Jan. 24, 2007 at 12:50PM
Iranian President Mahmoud Ahmadinejad is defending the U.S.-backed Iraqi government and warns against attempts to undermine it.
Trying to weaken the Iraqi government is tantamount to "treason for the Iraqi people and Islamic nation," Ahmadinejad said in a telephone conversation with Iraqi President Jalal Talabani Wednesday, according to the official Iranian news agency, IRNA.
He said the stability, security, prosperity and progress of the Iraqi people are achieved "thanks to the efforts of the people and national government of Iraq."
The Iranian president accused U.S. President George W. Bush's new plan for Iraq of attempting to weaken the Iraqi government, saying the strategy was bound to fail and that the Iraqi people will find stability through the efforts of the government.

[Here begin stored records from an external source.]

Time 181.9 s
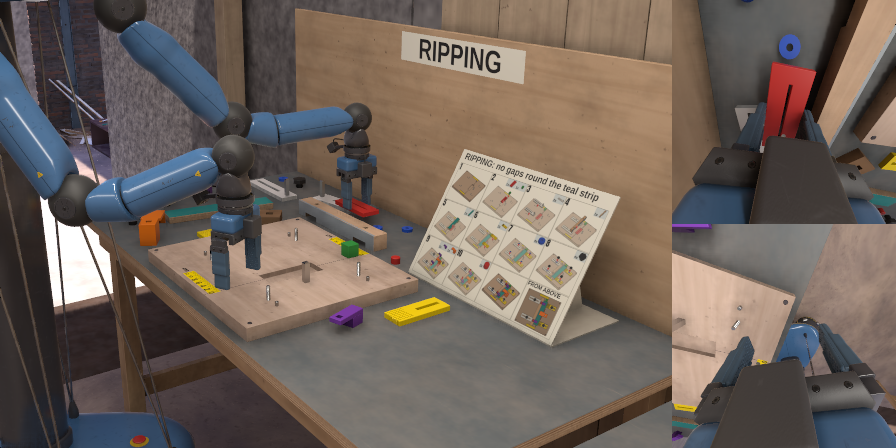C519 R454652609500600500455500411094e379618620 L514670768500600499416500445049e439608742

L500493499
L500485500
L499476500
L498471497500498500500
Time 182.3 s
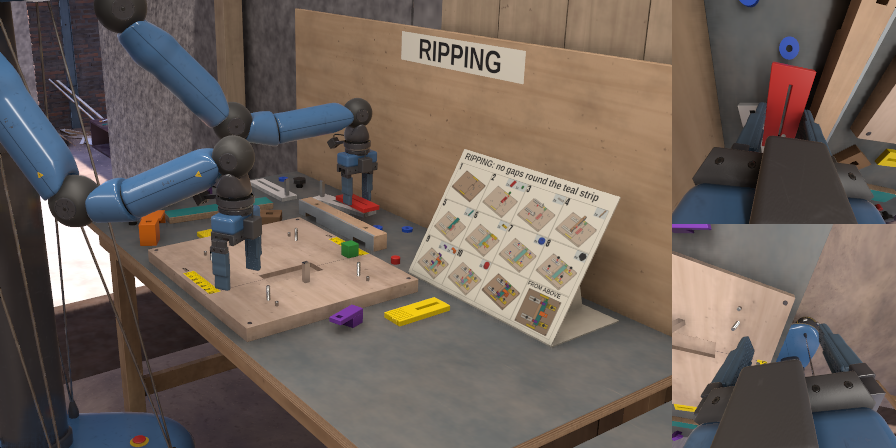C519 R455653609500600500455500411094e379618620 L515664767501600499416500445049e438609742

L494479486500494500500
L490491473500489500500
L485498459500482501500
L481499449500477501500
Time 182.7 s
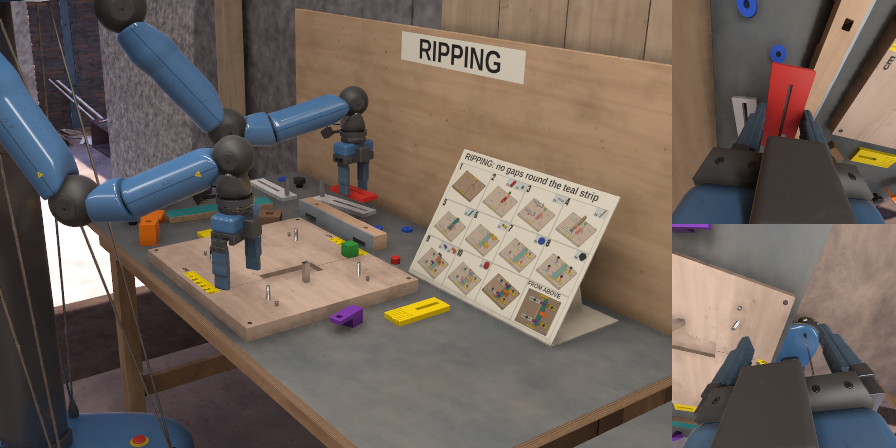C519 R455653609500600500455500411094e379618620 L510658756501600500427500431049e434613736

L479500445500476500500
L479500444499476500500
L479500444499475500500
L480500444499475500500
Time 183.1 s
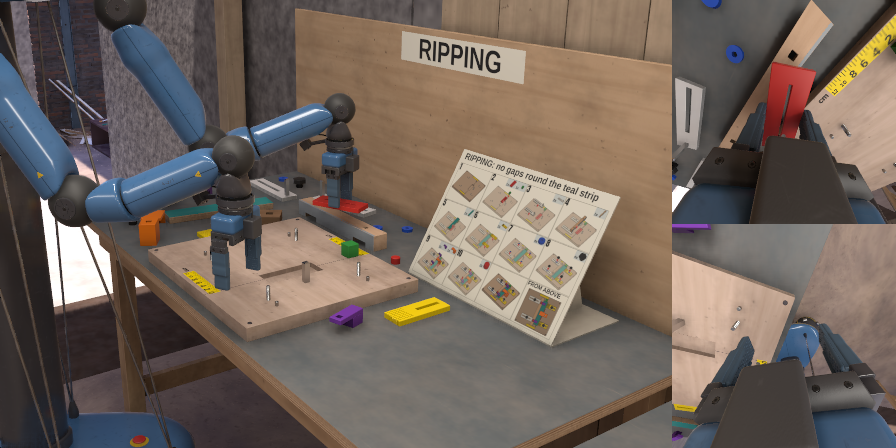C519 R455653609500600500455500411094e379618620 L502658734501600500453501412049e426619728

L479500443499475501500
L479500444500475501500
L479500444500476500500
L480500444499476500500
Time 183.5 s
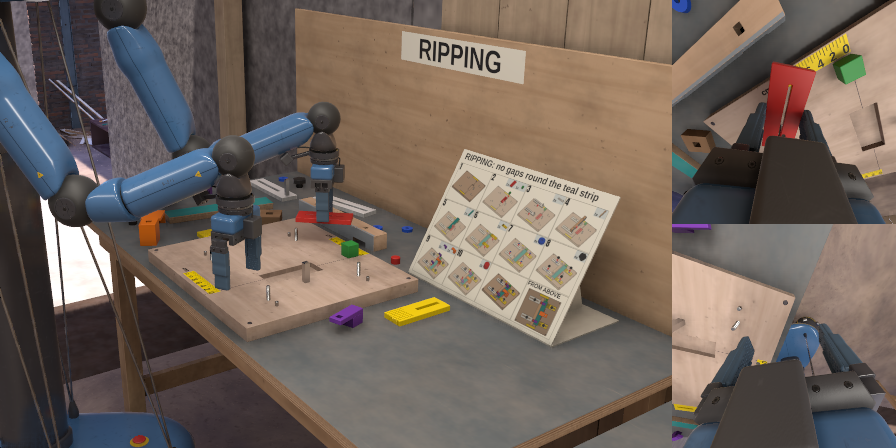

His remarks came hours after a joint U.S.-Iraqi government force launched a massive military operation in and around Haifa Street in Baghdad early Wednesday, which the Iraqi Sunni religious authority denounced as a "genocide campaign against the civilian residents" of the area.
The Iraqi Defense Ministry and U.S. Army said in separate statements the operation was aimed at hunting down "terrorists," and that two suspects were killed and 11 others from different nationalities were arrested. The U.S. military denied the operation was targeting only Sunni insurgents -- who are apparently fighting both the American occupation forces and the U.S.-allied Iraqi government.
The Islamic Scholars Association, Iraq's only Sunni religious authority, said the operation has led to "a number of martyrs and destruction of homes with their residents inside." It called on international rights organizations to help stop "this genocide campaign."